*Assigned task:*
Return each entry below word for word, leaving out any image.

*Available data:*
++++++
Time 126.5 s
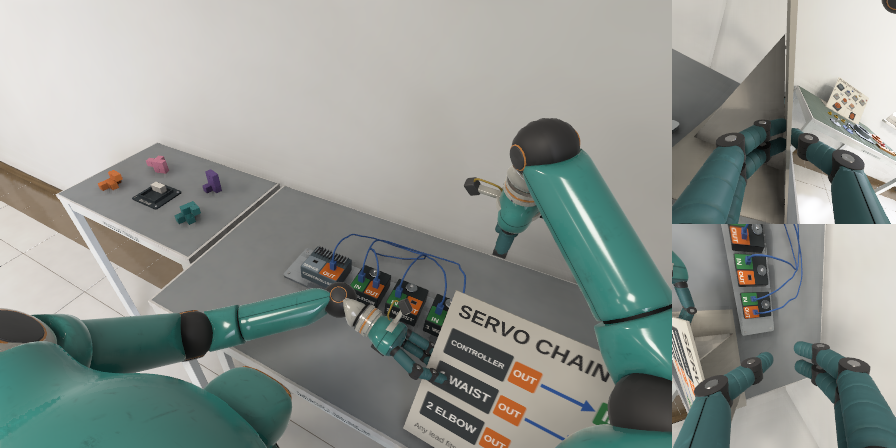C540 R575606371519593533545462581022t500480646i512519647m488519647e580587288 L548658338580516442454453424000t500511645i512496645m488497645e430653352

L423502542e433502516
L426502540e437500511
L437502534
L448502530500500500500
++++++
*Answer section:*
Time 126.5 s
C540 R575606371519593533545462581022t500480646i512519647m488519647e580587288 L548658338580516442454453424000t500511645i512496645m488497645e430653352

L423502542e433502516
L426502540e437500511
L437502534
L448502530500500500500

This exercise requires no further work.